Şâfiîlerse niyetin farz olduğu hususunda Mâlikîlerle sözbirliği etmişler­dir. Ancak Şâfiîler niyeti, vücûdun ilk organının yıkanmaya başlanmasın­dan sonraya ertelemek caiz değildir demişlerdir.

Vücûdun tümünü suyla kaplamak: Ağız, burun, kulak deliği ve gözler vücûdun yıkanması gereken yerlerinden sayılmamıştır. Bunlara göre vücûdun dış kısmının tümünü yıkamak farzdır. İçi olan organların içini yı­kamak farz değildir. Mazmaza ve istinşak gibi ağız ve burunun içini yıka­mak farz değildir. Sadece sünnettir. Ama bunun yanında vücudda kırışık­lıklar varsa aralarına su girsin diye bunları hareketlendirmek gerekir.

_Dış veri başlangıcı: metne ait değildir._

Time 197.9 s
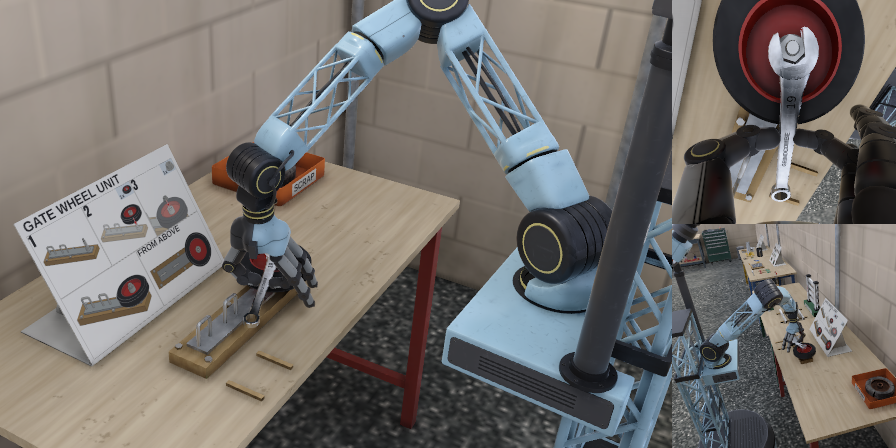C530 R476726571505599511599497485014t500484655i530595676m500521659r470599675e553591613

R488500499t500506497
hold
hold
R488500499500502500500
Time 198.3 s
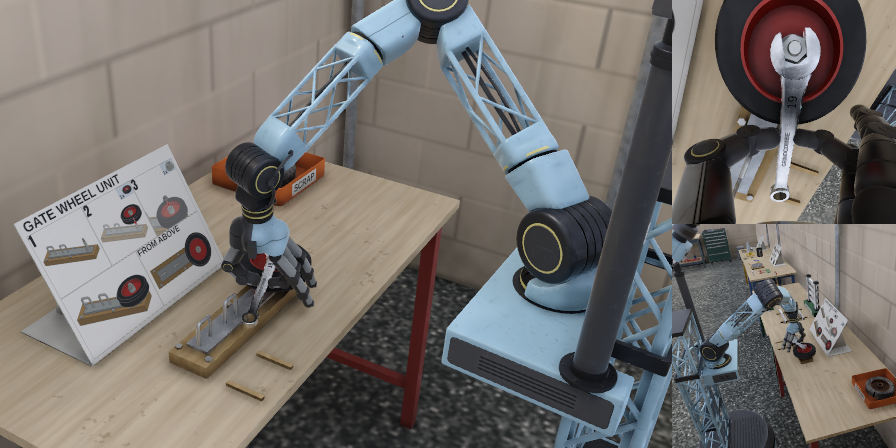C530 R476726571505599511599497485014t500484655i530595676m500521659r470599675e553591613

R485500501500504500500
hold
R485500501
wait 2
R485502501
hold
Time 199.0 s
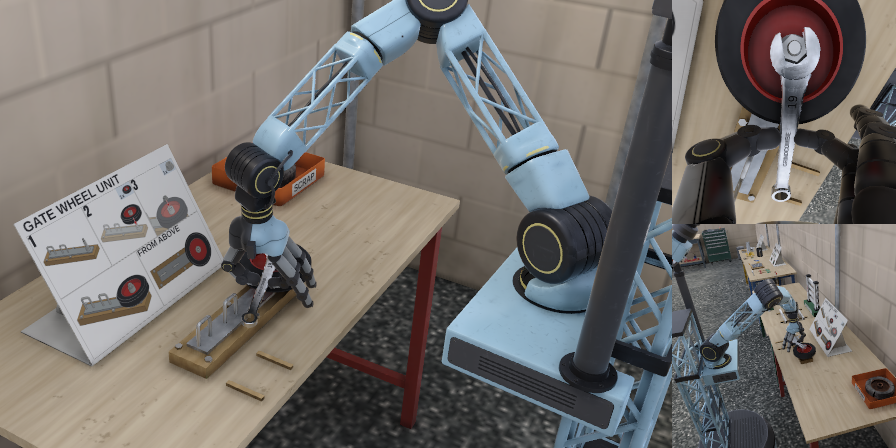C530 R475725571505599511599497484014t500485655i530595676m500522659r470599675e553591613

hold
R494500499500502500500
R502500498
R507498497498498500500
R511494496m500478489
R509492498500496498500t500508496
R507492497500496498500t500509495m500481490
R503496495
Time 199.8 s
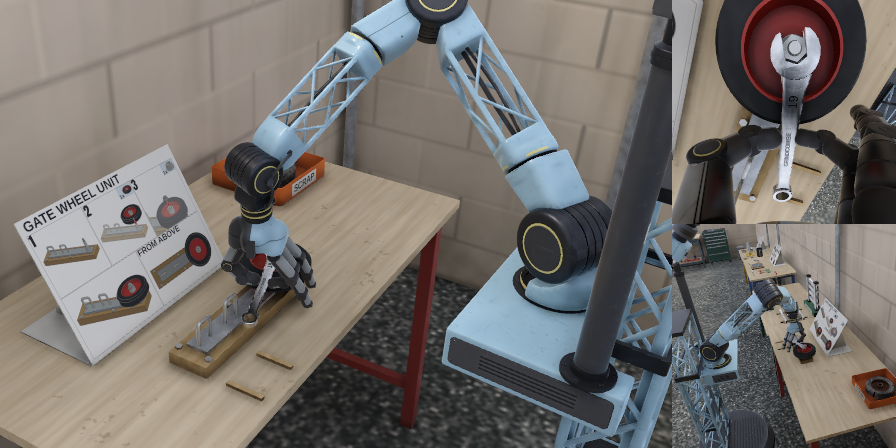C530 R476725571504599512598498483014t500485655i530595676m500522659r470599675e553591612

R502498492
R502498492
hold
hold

Muvalât: Buna çabuk davranmak da diyebiliriz. Gusül yapan kişi­nin hatırında kalması ve yapmaya da gücünün yetmesi halinde bir organındaki su kurumadan öbürünü yıkamaya geçmesidir. Ki bu husus, abdest bahsinde de anlatılmıştır.
Vücûdun tümünü suyla ovmak: Suyu vücûda dökme esnasında ov­mak şart değildir. Su vücûda dökülüp yere damladıktan sonra da bu ovma yapılabilir. Yeterki vücûda dökülen su kurumamış olsun. Ovmanın özellikle elle yapılması da şart değildir. Vücûdunun bir kısmını kolu ile veya ayakla­rından birini diğerinin üstüne koyarak da ovarsa yeterli olur. Mendil, havlu ve benzeri şeylerle ovmak da mûtemed olan görüşe göre yeterlidir. Meselâ havlunun bir ucunu sağ eline, diğer ucunu sol eline alır ve böylece sırtını ve vücudunun diğer taraflarını ovarsa, eliyle ovmaya gücü yetse bile yine de yeterli olur. Yeterki vücuddaki su, daha önce kurumuş olmasın. Mûtemed olan görüş budur. Yine bunun gibi eline bir kese alıp vücûdunu böylece ovarsa tartışmasız olarak guslü sahih olur. Zîrâ bu, elle ovmadır. Kendi eliyle veya bir bez parçasıyla vücûdunun tümünü veya bir kısmını ovmaktan âciz olan bir kişiden ovma yükümlülüğü düşer. Böyle birinin, vücûdunu başkasına ov­durması gerekmez.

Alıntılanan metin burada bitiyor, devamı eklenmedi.